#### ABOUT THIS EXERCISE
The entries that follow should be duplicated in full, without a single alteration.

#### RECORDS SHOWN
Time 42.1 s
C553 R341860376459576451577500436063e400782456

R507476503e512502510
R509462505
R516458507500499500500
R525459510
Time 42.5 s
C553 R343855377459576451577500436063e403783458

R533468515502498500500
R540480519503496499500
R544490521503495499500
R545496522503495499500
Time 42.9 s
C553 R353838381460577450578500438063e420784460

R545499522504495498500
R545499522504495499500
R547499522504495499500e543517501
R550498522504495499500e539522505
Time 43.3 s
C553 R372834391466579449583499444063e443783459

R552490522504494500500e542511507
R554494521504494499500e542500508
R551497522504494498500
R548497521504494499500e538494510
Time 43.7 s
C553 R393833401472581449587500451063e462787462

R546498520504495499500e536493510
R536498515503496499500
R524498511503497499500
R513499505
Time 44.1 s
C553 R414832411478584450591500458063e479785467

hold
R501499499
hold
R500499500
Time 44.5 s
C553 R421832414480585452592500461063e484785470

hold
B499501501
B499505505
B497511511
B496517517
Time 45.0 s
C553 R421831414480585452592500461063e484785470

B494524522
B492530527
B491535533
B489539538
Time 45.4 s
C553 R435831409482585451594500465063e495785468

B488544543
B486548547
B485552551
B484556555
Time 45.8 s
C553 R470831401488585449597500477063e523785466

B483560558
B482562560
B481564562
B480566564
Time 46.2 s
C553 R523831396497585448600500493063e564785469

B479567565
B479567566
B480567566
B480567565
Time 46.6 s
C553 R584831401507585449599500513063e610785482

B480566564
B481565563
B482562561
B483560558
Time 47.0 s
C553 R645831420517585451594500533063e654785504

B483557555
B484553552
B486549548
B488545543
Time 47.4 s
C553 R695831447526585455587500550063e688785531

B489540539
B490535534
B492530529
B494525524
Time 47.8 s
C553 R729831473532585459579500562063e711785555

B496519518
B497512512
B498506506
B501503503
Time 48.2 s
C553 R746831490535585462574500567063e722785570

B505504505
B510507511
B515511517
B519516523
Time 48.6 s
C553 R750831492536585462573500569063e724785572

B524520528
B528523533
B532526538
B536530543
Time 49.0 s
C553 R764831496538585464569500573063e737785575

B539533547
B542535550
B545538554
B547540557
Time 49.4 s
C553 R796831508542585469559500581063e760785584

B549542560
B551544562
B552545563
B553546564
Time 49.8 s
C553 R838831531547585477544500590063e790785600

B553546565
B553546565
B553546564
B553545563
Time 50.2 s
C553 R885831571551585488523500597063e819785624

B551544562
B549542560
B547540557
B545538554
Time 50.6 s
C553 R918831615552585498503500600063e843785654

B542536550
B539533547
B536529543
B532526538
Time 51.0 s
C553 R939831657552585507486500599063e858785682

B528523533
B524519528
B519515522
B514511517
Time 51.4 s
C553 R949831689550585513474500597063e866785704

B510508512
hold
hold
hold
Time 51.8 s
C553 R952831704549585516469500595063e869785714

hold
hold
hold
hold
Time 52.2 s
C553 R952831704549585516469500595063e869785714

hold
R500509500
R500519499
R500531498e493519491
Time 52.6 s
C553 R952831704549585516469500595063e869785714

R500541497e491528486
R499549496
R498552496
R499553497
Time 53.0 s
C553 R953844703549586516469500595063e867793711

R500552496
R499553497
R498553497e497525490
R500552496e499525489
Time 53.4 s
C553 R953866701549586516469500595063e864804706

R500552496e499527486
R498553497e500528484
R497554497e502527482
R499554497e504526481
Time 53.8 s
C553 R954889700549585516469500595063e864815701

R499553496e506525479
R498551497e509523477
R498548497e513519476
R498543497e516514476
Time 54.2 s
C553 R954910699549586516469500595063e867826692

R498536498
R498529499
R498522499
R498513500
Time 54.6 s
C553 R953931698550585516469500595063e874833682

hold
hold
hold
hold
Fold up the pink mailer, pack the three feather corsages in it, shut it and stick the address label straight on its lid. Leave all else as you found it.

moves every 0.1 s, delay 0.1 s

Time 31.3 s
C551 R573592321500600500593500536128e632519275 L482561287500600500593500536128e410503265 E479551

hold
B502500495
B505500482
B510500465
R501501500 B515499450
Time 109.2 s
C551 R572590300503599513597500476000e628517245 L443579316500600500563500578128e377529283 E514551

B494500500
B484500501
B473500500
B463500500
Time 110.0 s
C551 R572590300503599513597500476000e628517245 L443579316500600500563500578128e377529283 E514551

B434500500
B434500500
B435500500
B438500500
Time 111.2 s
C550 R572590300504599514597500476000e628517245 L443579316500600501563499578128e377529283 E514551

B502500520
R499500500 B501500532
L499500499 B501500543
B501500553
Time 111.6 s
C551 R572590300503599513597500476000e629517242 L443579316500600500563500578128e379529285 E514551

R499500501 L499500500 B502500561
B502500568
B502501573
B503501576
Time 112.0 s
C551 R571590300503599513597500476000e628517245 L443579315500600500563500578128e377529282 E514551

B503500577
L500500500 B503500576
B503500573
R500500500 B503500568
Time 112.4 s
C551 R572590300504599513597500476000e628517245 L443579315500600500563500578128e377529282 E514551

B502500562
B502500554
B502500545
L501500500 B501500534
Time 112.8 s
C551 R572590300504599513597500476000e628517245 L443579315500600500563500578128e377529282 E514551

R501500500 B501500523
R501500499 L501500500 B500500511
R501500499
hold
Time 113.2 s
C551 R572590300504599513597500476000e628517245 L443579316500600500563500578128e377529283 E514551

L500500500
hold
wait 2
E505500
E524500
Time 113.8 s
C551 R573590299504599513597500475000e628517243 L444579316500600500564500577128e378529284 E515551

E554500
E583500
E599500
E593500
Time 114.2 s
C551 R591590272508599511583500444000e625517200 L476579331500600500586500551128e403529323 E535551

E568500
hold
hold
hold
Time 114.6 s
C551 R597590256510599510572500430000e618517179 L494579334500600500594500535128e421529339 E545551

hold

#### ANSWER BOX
Time 42.1 s
C553 R341860376459576451577500436063e400782456

R507476503e512502510
R509462505
R516458507500499500500
R525459510
Time 42.5 s
C553 R343855377459576451577500436063e403783458

R533468515502498500500
R540480519503496499500
R544490521503495499500
R545496522503495499500
Time 42.9 s
C553 R353838381460577450578500438063e420784460

R545499522504495498500
R545499522504495499500
R547499522504495499500e543517501
R550498522504495499500e539522505
Time 43.3 s
C553 R372834391466579449583499444063e443783459

R552490522504494500500e542511507
R554494521504494499500e542500508
R551497522504494498500
R548497521504494499500e538494510
Time 43.7 s
C553 R393833401472581449587500451063e462787462

R546498520504495499500e536493510
R536498515503496499500
R524498511503497499500
R513499505
Time 44.1 s
C553 R414832411478584450591500458063e479785467

hold
R501499499
hold
R500499500
Time 44.5 s
C553 R421832414480585452592500461063e484785470

hold
B499501501
B499505505
B497511511
B496517517
Time 45.0 s
C553 R421831414480585452592500461063e484785470

B494524522
B492530527
B491535533
B489539538
Time 45.4 s
C553 R435831409482585451594500465063e495785468

B488544543
B486548547
B485552551
B484556555
Time 45.8 s
C553 R470831401488585449597500477063e523785466

B483560558
B482562560
B481564562
B480566564
Time 46.2 s
C553 R523831396497585448600500493063e564785469

B479567565
B479567566
B480567566
B480567565
Time 46.6 s
C553 R584831401507585449599500513063e610785482

B480566564
B481565563
B482562561
B483560558
Time 47.0 s
C553 R645831420517585451594500533063e654785504

B483557555
B484553552
B486549548
B488545543
Time 47.4 s
C553 R695831447526585455587500550063e688785531

B489540539
B490535534
B492530529
B494525524
Time 47.8 s
C553 R729831473532585459579500562063e711785555

B496519518
B497512512
B498506506
B501503503
Time 48.2 s
C553 R746831490535585462574500567063e722785570

B505504505
B510507511
B515511517
B519516523
Time 48.6 s
C553 R750831492536585462573500569063e724785572

B524520528
B528523533
B532526538
B536530543
Time 49.0 s
C553 R764831496538585464569500573063e737785575

B539533547
B542535550
B545538554
B547540557
Time 49.4 s
C553 R796831508542585469559500581063e760785584

B549542560
B551544562
B552545563
B553546564
Time 49.8 s
C553 R838831531547585477544500590063e790785600

B553546565
B553546565
B553546564
B553545563
Time 50.2 s
C553 R885831571551585488523500597063e819785624

B551544562
B549542560
B547540557
B545538554
Time 50.6 s
C553 R918831615552585498503500600063e843785654

B542536550
B539533547
B536529543
B532526538
Time 51.0 s
C553 R939831657552585507486500599063e858785682

B528523533
B524519528
B519515522
B514511517
Time 51.4 s
C553 R949831689550585513474500597063e866785704

B510508512
hold
hold
hold
Time 51.8 s
C553 R952831704549585516469500595063e869785714

hold
hold
hold
hold
Time 52.2 s
C553 R952831704549585516469500595063e869785714

hold
R500509500
R500519499
R500531498e493519491
Time 52.6 s
C553 R952831704549585516469500595063e869785714

R500541497e491528486
R499549496
R498552496
R499553497
Time 53.0 s
C553 R953844703549586516469500595063e867793711

R500552496
R499553497
R498553497e497525490
R500552496e499525489
Time 53.4 s
C553 R953866701549586516469500595063e864804706

R500552496e499527486
R498553497e500528484
R497554497e502527482
R499554497e504526481
Time 53.8 s
C553 R954889700549585516469500595063e864815701

R499553496e506525479
R498551497e509523477
R498548497e513519476
R498543497e516514476
Time 54.2 s
C553 R954910699549586516469500595063e867826692

R498536498
R498529499
R498522499
R498513500
Time 54.6 s
C553 R953931698550585516469500595063e874833682

hold
hold
hold
hold
Fold up the pink mailer, pack the three feather corsages in it, shut it and stick the address label straight on its lid. Leave all else as you found it.

moves every 0.1 s, delay 0.1 s

Time 31.3 s
C551 R573592321500600500593500536128e632519275 L482561287500600500593500536128e410503265 E479551

hold
B502500495
B505500482
B510500465
R501501500 B515499450
Time 109.2 s
C551 R572590300503599513597500476000e628517245 L443579316500600500563500578128e377529283 E514551

B494500500
B484500501
B473500500
B463500500
Time 110.0 s
C551 R572590300503599513597500476000e628517245 L443579316500600500563500578128e377529283 E514551

B434500500
B434500500
B435500500
B438500500
Time 111.2 s
C550 R572590300504599514597500476000e628517245 L443579316500600501563499578128e377529283 E514551

B502500520
R499500500 B501500532
L499500499 B501500543
B501500553
Time 111.6 s
C551 R572590300503599513597500476000e629517242 L443579316500600500563500578128e379529285 E514551

R499500501 L499500500 B502500561
B502500568
B502501573
B503501576
Time 112.0 s
C551 R571590300503599513597500476000e628517245 L443579315500600500563500578128e377529282 E514551

B503500577
L500500500 B503500576
B503500573
R500500500 B503500568
Time 112.4 s
C551 R572590300504599513597500476000e628517245 L443579315500600500563500578128e377529282 E514551

B502500562
B502500554
B502500545
L501500500 B501500534
Time 112.8 s
C551 R572590300504599513597500476000e628517245 L443579315500600500563500578128e377529282 E514551

R501500500 B501500523
R501500499 L501500500 B500500511
R501500499
hold
Time 113.2 s
C551 R572590300504599513597500476000e628517245 L443579316500600500563500578128e377529283 E514551

L500500500
hold
wait 2
E505500
E524500
Time 113.8 s
C551 R573590299504599513597500475000e628517243 L444579316500600500564500577128e378529284 E515551

E554500
E583500
E599500
E593500
Time 114.2 s
C551 R591590272508599511583500444000e625517200 L476579331500600500586500551128e403529323 E535551

E568500
hold
hold
hold
Time 114.6 s
C551 R597590256510599510572500430000e618517179 L494579334500600500594500535128e421529339 E545551

hold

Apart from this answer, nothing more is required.